I am reading data in chunks using pandas.read_sql and appending to parquet file but get errors
Using pyarrow.parquet:
import pyarrow as pa
import pyarrow.parquet as pq
for chunk in pd.read_sql_query(query , conn, chunksize=10000):
table_data = pa.Table.from_pandas(chunk) #converting df to arrow
pq.write_table(table=table_data,where=file.paraquet,
use_deprecated_int96_timestamps=True,
coerce_timestamps='ms',allow_truncated_timestamps=True)

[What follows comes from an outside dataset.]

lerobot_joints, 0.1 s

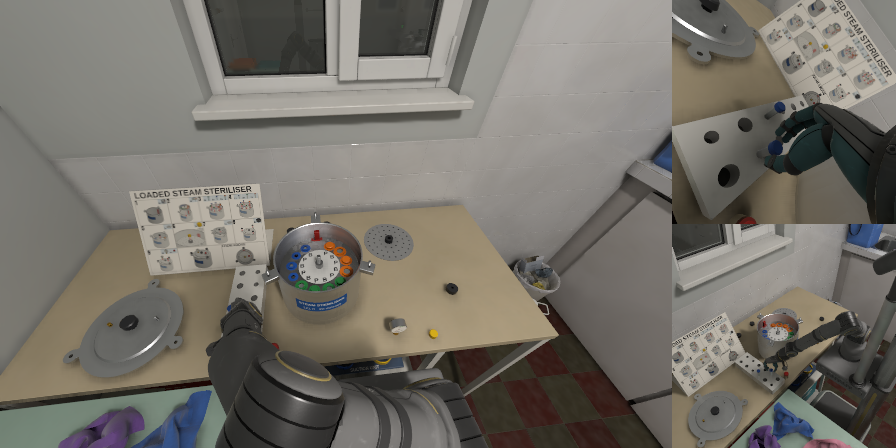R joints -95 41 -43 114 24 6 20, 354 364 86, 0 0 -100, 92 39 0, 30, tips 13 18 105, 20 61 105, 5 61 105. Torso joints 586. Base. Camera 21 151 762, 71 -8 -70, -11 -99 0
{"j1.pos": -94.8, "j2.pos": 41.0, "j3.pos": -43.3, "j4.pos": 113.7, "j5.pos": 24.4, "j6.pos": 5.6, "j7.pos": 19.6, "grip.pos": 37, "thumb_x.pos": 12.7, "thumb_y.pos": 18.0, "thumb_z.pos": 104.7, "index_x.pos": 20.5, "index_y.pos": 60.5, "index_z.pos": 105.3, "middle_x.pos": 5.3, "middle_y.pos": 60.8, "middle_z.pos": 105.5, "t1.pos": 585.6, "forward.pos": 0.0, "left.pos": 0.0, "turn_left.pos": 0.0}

Getting the following error:
File "pyarrow\_parquet.pyx", line 1427, in pyarrow._parquet.ParquetWriter.__cinit__
File "pyarrow\error.pxi", line 120, in pyarrow.lib.check_status
pyarrow.lib.ArrowNotImplementedError: Unhandled type for Arrow to Parquet schema conversion: duration[ns]
using fast parquet:
from fastparquet import write
for chunk in pd.read_sql_query(query , conn, chunksize=10000):
with open(os.path.join(download_location, file_name+ '.parquet'),mode="a+") as f:
write(filename=f.name,data=chunk,append=True)
Getting following error:
raise ValueError("Can't infer object conversion type: %s" % head)
ValueError: Can't infer object conversion type: 0 2021-09-06
Is there any solution which converts pandas dataframe to parquet file (append mode) without datetime columns issue?